Featured events

7-9 September 2012
Brussels Games

Brussels Gay Sports will offer a weekend of fun and fairplay in the capital of Europe, with volleyball, swimming, badminton, and tennis, as well as fitness and hiking.

Learn more HERE.
26-28 October 2012
Bern, Switzerland

The success of the first edition of the QueergamesBern proved the need for an LGBT multisport event in Switzerland. This year will be even bigger, with badminton, bowling, running, walking, floorball.

Learn more HERE.
17-20 January 2013
Sin City Shootout
Las Vegas
The 7th Sin City Shootout will feature softball, ice hockey, tennis, wrestling, basketball, dodgeball, bodybuilding and basketball.

Learn more HERE.

13-16 June 2013
IGLFA Euro Cup
After this year's edition in Budapest at the EuroGames, the IGLFA Euro Cup heads to Dublin for 2013, hosted by the Dublin Devils and the Dublin Phoenix Tigers.

Learn more HERE.

Friday, June 22, 2012

A Washington angle to Nike LGBT Sport Summit

Les Johnson and Ashland Johnson at Portland Pride Parade
The Washington Blade looks at last weekend's Nike LGBT Sport Summit in Portland, where Team DC president Les Johnson represented the Federation of Gay Games, and where other Washingtonians also participated:

A transgender former George Washington University basketball player was among the nearly 30 people who took part in an LGBT sports summit at Nike’s world headquarters in Beaverton, Ore., from June 14-17.

Kye Allums, who came out as trans in a 2010 interview with the LGBT sports website Outsports.com, joined Team DC President Les Johnson and National Center for Lesbian Rights policy counsel Ashland Johnson, who also lives in D.C., at the confab. Campus Pride, ESPN, Nike and the National Collegiate Athletic Association were among the 20 organizations that sent representatives to the summit.

During the three-day gathering, participants drafted four broad goals on which they will work over the next four years to end harassment and discrimination against LGBT athletes and coaches. These include collaborations with major professional sports leagues to make them more LGBT inclusive, increased visibility of out collegiate athletes and coaches and the implementation of LGBT-inclusive policies in at least five adult and youth recreational leagues. The fourth objective is to have at least two million young people hear what summit organizers describe as an inclusive definition of “athletic champion.”

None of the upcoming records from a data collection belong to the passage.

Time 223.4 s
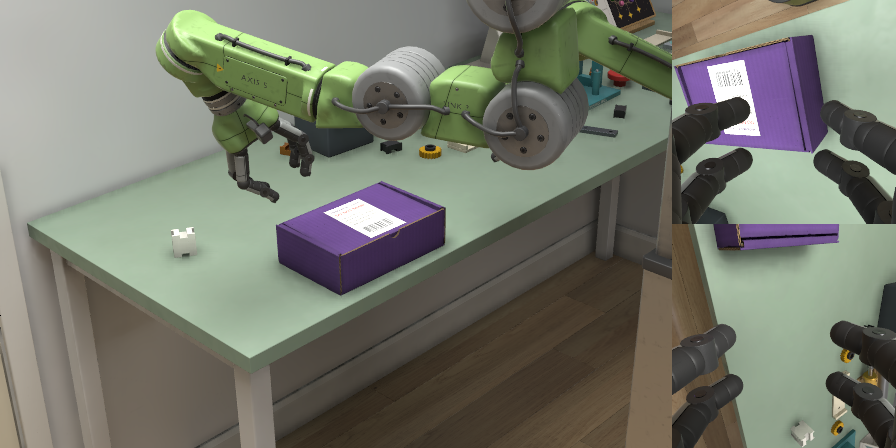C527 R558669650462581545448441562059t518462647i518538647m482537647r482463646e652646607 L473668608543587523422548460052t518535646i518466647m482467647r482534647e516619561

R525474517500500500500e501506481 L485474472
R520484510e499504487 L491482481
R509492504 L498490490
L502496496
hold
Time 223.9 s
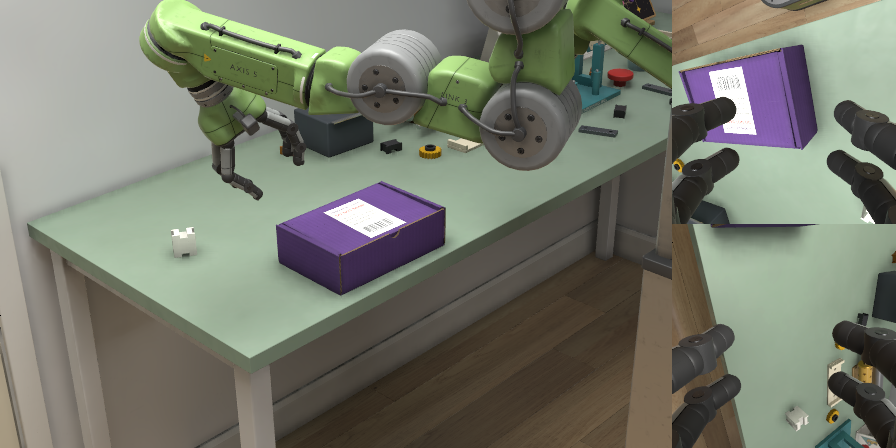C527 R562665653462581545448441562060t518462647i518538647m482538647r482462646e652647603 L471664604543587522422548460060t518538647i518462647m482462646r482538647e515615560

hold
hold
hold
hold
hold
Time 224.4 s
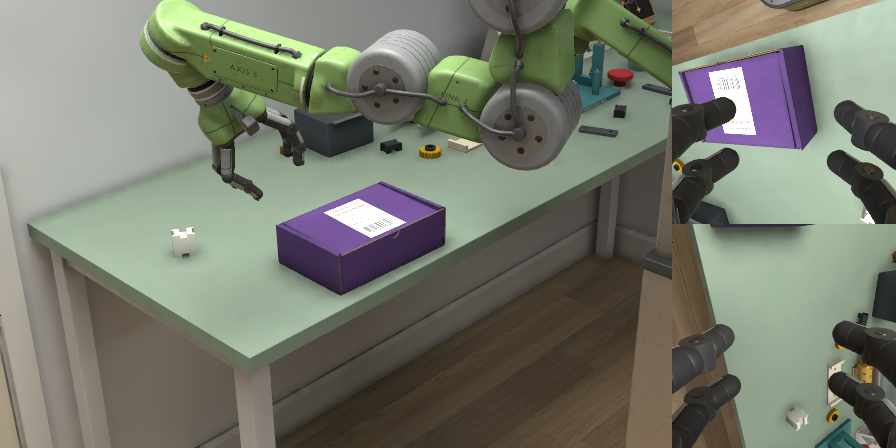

“We’re tired of just waiting around and progress being really slow so we got together,” said Johnson, who represented the Federation of Gay Games at the summit. “We’re trying to do something bold and get Nike behind us. And we’ve got some fresh ideas.”

Several summit participants also marched with the Nike contingent in the Portland Pride Parade that coincided with the end of the gathering.

“It’s the Nike LGBT Sports Summit, but it really is a collaboration between Nike and a bunch of us who want to get this done,” stressed Zeigler, referring to the sporting apparel’s support of the gathering. “Being yourself and maximizing your potential—these are all important pieces of Nike’s brand. What we’re doing is matching Nike’s brand.”

Read in full HERE.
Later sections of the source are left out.